Equity considerations in implementation and quality improvement studies
In applying our equity considerations to the examples above, we found that most studies successfully engaged stakeholders in strategy design and addressed SDoH but few employed rigorous trial design to test high-quality, adapted, theory-informed strategies selected to target known implementation barriers. In addition, none of the implementation strategies were specified (i.e., who delivered them, how often, when) (Table 3). These equity implementation considerations are essential to replicability, refinement, and a better understanding of the mechanistic underpinnings of findings (e.g., did disparities improve because of improved adoption of EBPs?). For those studies with null results, our roadmap calls for re-examination of prior steps and use of theoretical frameworks to elucidate how or why implementation failed and for which outcomes to spur adaptation or selection of different implementation strategies.
APPLICATION OF ROADMAP STEP 4: EVALUATING IMPLEMENTATION SUCCESS
In this section, we highlight several theoretical frameworks and design features for evaluating implementation success.
Using mixed methods informed by evaluation frameworks can elucidate how and why an implementation effort to reduce disparities succeeded or failed. In an example of a hybrid effectiveness-implementation study, Glasgow and colleagues used the Reach, Effectiveness, Adoption, Implementation and Maintenance (RE-AIM) framework to evaluate the effect of an implementation strategy involving stakeholder engagement, a remote tool, and cultural tailoring on adoption of a weight loss and hypertension self-management EBPs in urban community health centers. The authors demonstrated high clinician referral to the program (adoption), higher fidelity/completion in lower-income participants (implementation), and significant improvements in BP control at 24 months which did not differ by race/ethnicity, income, gender, income or language (effectiveness) but the effects were not sustained beyond the study period (maintenance). Recent efforts to apply equity and sustainability considerations to the RE-AIM framework call for mixed methods to pose questions like whether low-resourced settings/staff have the capacity and resources to deliver an EBP in on an ongoing basis.67
Frameworks can also be leveraged to describe intervention design aspects and propose adaptations needed for widespread implementation.
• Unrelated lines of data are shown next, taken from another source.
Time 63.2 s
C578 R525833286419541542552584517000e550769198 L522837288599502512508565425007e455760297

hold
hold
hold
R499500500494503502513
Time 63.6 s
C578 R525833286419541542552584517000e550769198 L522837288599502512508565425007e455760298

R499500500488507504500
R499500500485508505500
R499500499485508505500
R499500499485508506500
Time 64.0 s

In a narrative review of community-based behavioral and educational interventions to promote hypertension control in immigrant populations, Ali and colleagues used the Consolidated Framework for Implementation Research [CFIR] to propose key innovations, including adapting to unique socio-demographic and acculturation level of immigrant communities, exploring new intervention designs (both shorter and longer, culturally sensitive activities), employing different types of intervention delivery agents from the community, collaborating with diverse stakeholders at multiple stages of the research process, and using mixed methods to efficiently adapt the intervention.68 Future work should consider how these innovations might target SDoH like education, income and housing.
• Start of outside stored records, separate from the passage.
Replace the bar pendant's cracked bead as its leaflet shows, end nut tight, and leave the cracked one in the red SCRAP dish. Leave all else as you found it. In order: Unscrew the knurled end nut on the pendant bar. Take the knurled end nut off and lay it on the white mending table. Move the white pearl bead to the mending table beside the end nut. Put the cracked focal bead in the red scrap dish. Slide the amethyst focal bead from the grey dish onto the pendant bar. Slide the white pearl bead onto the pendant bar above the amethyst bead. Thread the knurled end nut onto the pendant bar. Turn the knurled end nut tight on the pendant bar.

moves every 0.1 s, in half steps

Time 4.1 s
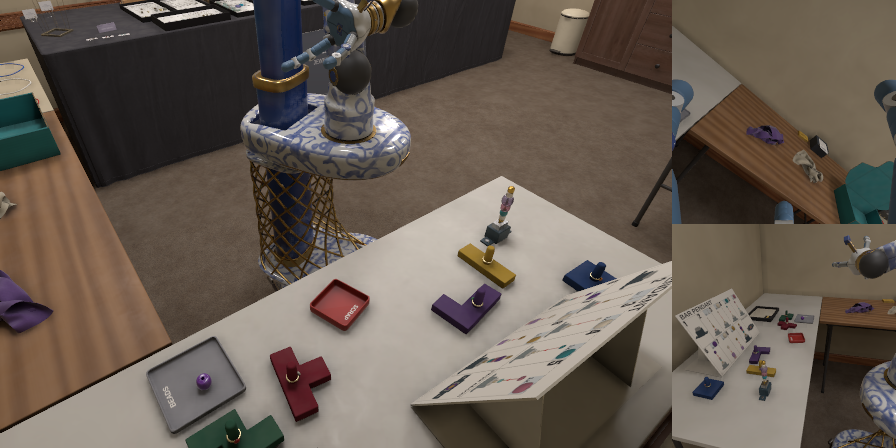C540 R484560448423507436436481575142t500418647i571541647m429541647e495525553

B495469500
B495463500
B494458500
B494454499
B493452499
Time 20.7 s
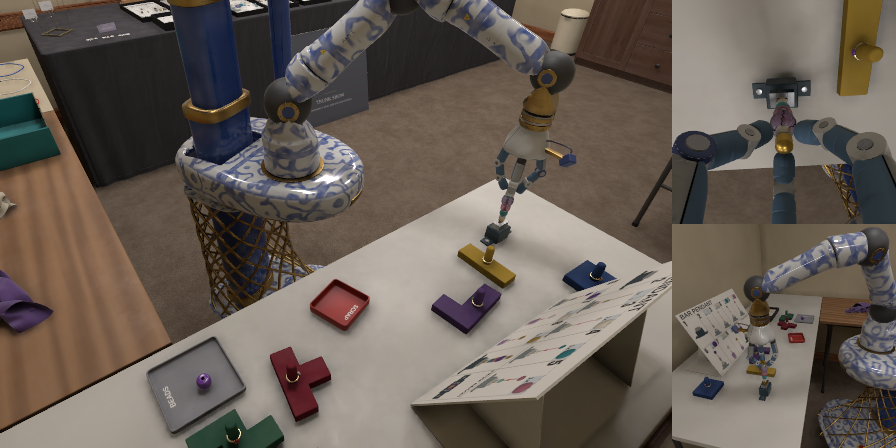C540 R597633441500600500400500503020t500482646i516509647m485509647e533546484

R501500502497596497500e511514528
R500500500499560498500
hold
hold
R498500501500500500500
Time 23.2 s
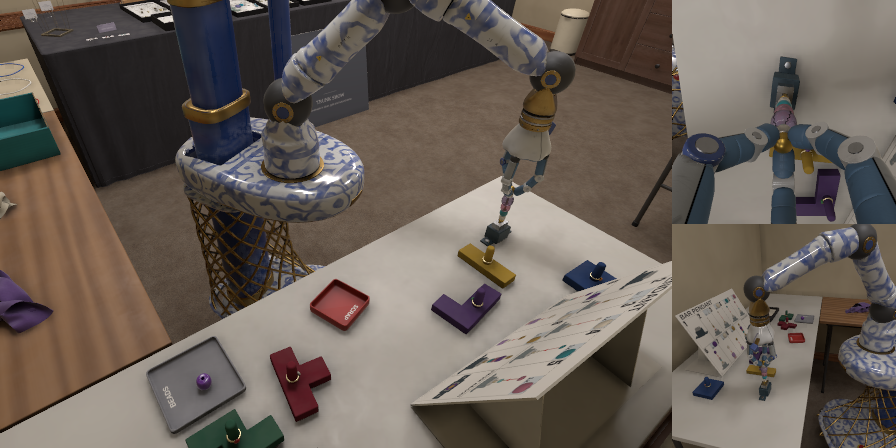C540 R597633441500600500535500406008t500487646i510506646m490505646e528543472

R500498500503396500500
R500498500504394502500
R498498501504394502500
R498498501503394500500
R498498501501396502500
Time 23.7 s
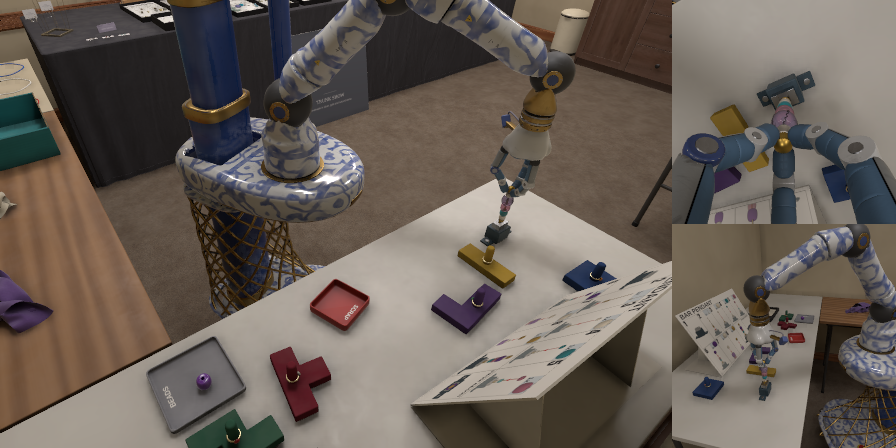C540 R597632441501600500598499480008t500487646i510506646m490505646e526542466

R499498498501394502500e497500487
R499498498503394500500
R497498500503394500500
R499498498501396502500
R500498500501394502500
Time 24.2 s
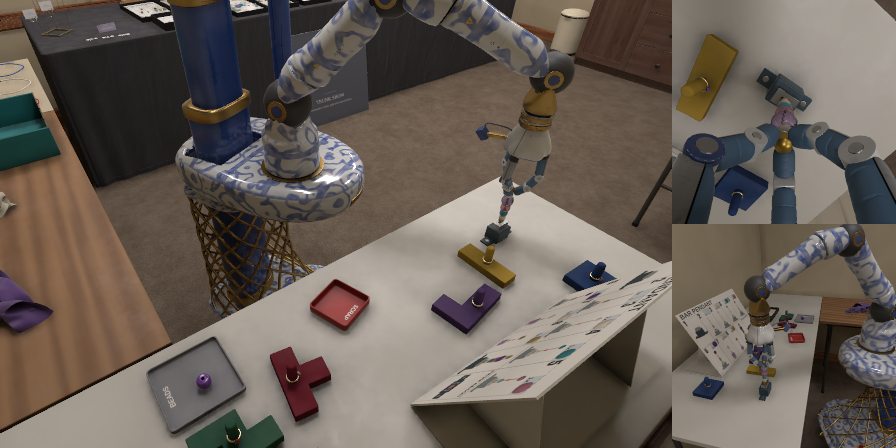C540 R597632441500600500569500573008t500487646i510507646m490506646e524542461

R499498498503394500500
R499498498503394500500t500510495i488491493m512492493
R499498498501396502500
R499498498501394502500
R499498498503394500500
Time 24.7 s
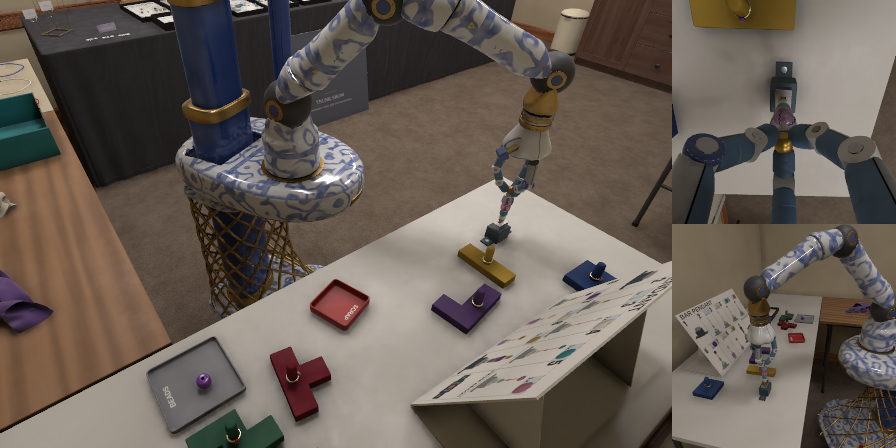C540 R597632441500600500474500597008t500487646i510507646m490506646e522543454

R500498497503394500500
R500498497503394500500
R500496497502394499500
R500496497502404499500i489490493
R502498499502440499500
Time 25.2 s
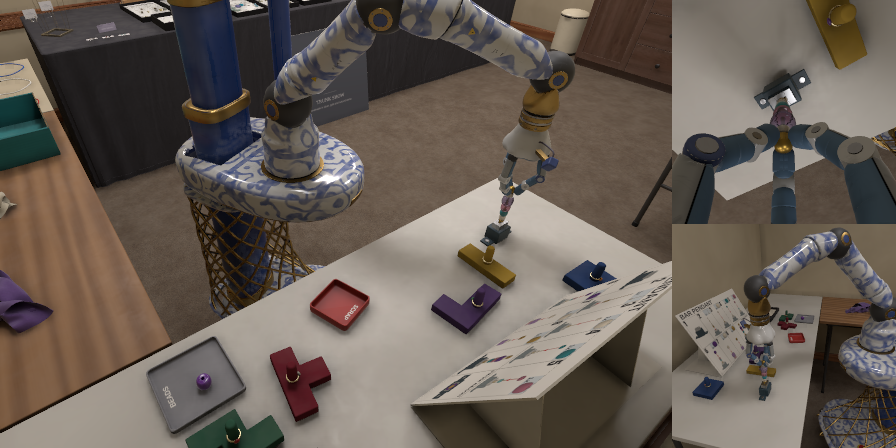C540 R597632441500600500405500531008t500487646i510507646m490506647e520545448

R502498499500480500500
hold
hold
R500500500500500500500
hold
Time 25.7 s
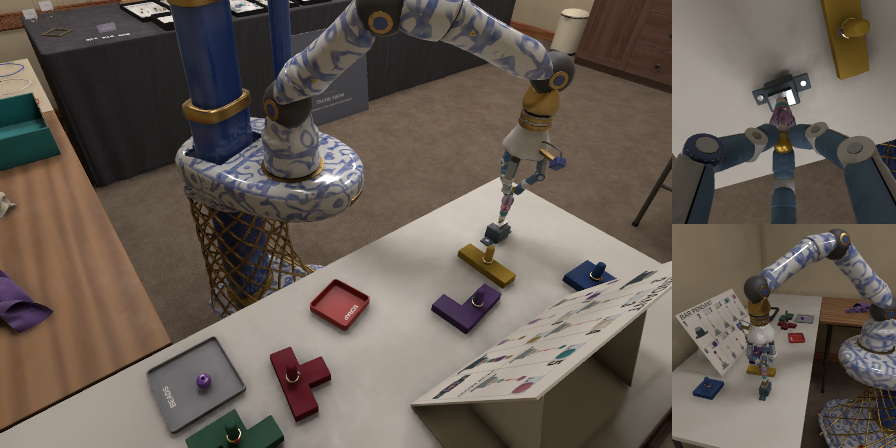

Finally, implementation science research may benefit from rigorous but more feasible designs like stepped wedge designs (e.g., clusters of clinics are sequentially exposed to an intervention over time).18 In one stepped wedge cluster randomized trial combining practice facilitation and a population-based dashboard for risk stratification found substantial atherosclerotic CVD risk reduction in high-risk patients in small, rural practices.44 While stepped wedge designs are increasingly used in implementation science, researchers need to be aware of the power considerations, inefficiencies when clusters are few, and confounding by temporal trends in policy, service delivery and other external factors.18 Future work should consider incorporating an evaluation framework. For example, in another practice facilitation study of New York City’s HealthyHearts initiative to improve adoption of CV disease EBPs in diverse primary care practices, the authors used the Conceptual Framework for Implementation Fidelity to specify frequency, duration, content and coverage of the implementation strategy (practice facilitation) itself, finding that most practices received an adequate dose of the strategy.43 Inadequate fidelity to the strategy itself can often explain why an implementation study fails.
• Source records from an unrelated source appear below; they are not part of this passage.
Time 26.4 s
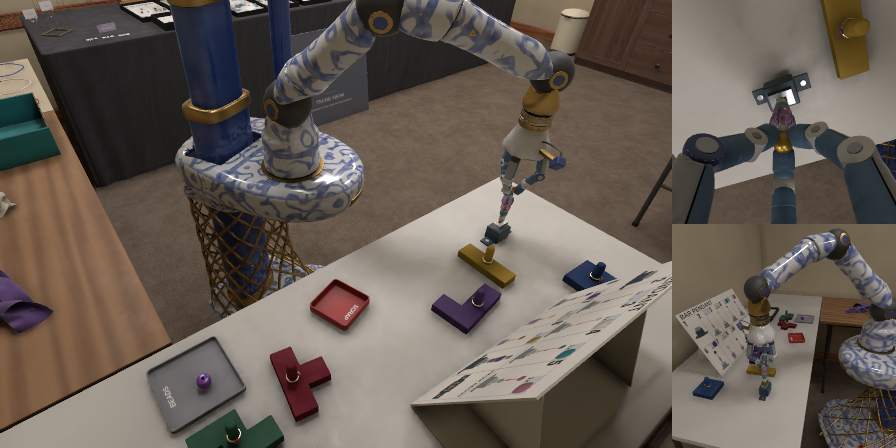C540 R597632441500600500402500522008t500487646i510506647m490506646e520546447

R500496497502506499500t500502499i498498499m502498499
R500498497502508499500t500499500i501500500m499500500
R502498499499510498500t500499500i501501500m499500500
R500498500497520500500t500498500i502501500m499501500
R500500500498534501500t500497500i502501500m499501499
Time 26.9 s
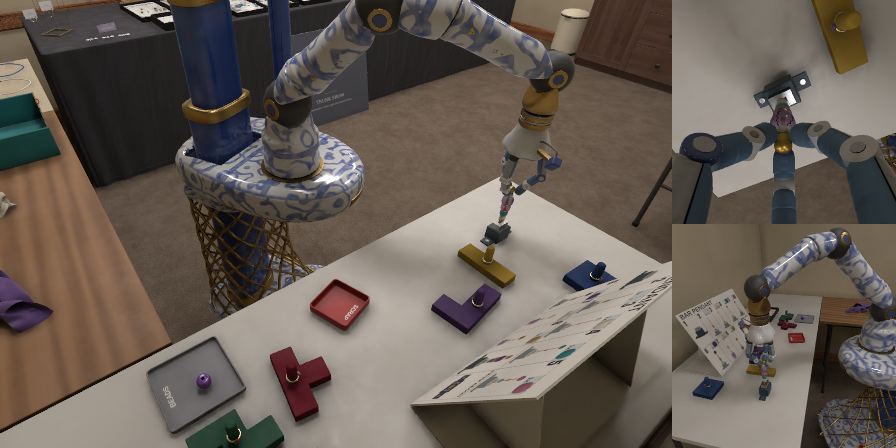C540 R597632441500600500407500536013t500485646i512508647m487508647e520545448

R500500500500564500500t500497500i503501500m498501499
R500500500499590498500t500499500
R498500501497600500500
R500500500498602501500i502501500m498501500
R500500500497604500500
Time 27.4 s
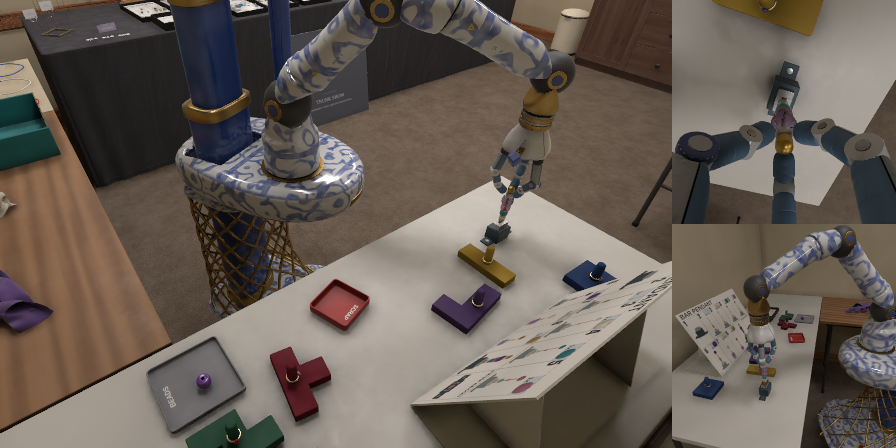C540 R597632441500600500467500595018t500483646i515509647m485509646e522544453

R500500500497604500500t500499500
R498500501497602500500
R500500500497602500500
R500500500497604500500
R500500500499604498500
SUMMARY OF GAPS IN THE LITERATURE/RECOMMENDATIONS FOR FUTURE RESEARCH
In this statement, we propose key steps and critical equity considerations for using implementation science to achieve CV health equity. We illustrate how best to apply our checklist in organization, community, policy or multiple settings, drawing on decades of intervention, quality improvement and implementation research in CVD disparities. Below we summarize key gaps in the literature and provide several important recommendations.
First, while we highlight examples of studies examining or targeting SDoH (e.g., housing vouchers), this is still an emerging area of interest. Progress will require conceptual clarity around how to address, collect, and track SDoH in future implementation science studies. This can be facilitated by emerging validated, freely available measures of SDoH such as those in the most recent version of the PhenX Toolkit.69 Calls are out for better examination and targeting of structural racism, a key driver of CVD disparities, and for incorporating anti-racist approaches to implementation science methods.19, 26 Salient to the cardiovascular field is better elucidating whether targeting SDoH differentially or additively impacts health behaviors, cardiometabolic risk factors, and cardiovascular events.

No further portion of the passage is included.